I am wondering if this application is suitable for dynamic parallelism (DP). I read the guide for DP but could not find the implementation detail on it. When the parent calls the child, will the parent still reside in the SM and occupying resources? If yes, I don’t see it will get any performance improvement. If not, will it incur some context switch overhead?

I have a minimal experience with dynamic parallelism (DP).

My understanding is that (correct me if I’m wrong) one limitation of DP is related to the maximum number of threads that can run concurrently on a GPU. For example, if each thread of a parent kernel running 100 threads launches a kernel running 100 threads, you quickly end up with a large number of threads (10000 in this case) running on the device. So you have somehow to ensure that the child kernels runs a properly limited number of threads.

I would say that DP is useful when, for example, a thread should run for loops calculating independent results.
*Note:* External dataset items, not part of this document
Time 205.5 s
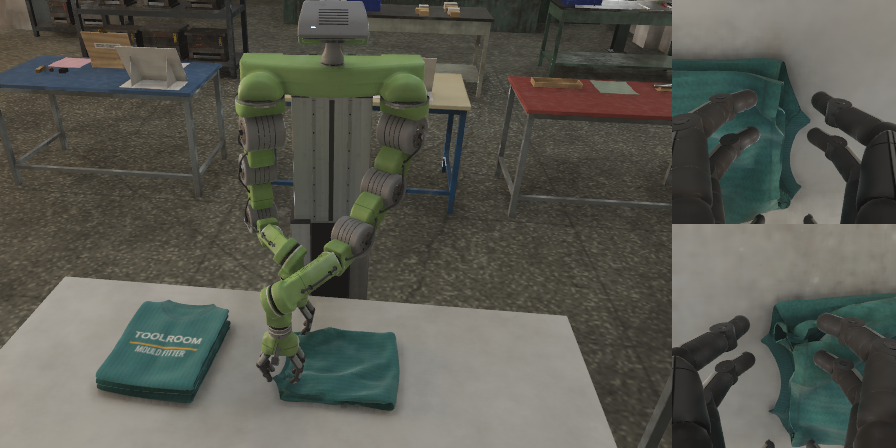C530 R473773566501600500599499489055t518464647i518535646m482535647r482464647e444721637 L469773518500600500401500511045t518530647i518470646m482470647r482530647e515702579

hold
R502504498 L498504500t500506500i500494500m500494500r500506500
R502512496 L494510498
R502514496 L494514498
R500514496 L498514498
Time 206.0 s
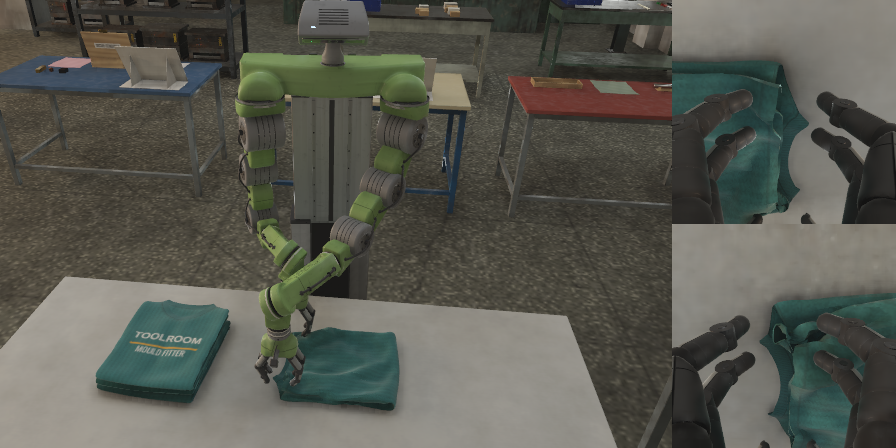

In this case, DP would add a further degree of useful parallelism.

As an example, I have successfully used dynamic parallelism for an interpolation problem of the form:

int i = threadIdx.x + blockDim.x * blockIdx.x;

for(int m=0; m<(2*K+1); m++) {

    PP1 = calculate_PP1(i,m);
    phi_cap1 = calculate_phi_cap1(i,m);  

        for(int n=0; n<(2*K+1); n++) {

            PP2 = calculate_PP2(i,m);
            phi_cap2 = calculate_phi_cap2(i,n);

            atomicAdd(&result[PP1][PP2],data[i]*phi_cap1*phi_cap2); } } }

where K=6. In this interpolation problem, the computation of each addend is independent of the others, so I have split them in a (2K+1)x(2K+1) kernel. Furthermore, the number of loop cycles, corresponding to the number of threads in the child kernel, is limited to 13x13.

Finally, and of course, you have to account that the launch of child kernels will cost some overhead.

If the parent launches the child kernel then calls cudaDeviceSynchronize to wait for the children to complete then the parent kernel will likely be removed from the SM freeing resources to guarantee the children make forward progress. If the parent does not need to wait for the children to complete then the parent kernel will complete its device code but the kernel itself will not be marked as completed until all of the children have completed.

Hi Greg,
Why does the parent have to call cudaDeviceSynchronize? is it suffice enough to call cudaStreamSynchronize?

The reason I ask is what if I have a few unrelated tasks, running on different streams and use Dynamic parallelism? can I use stream sync instead of holding the other streams when using cudaDeviceSynchronize?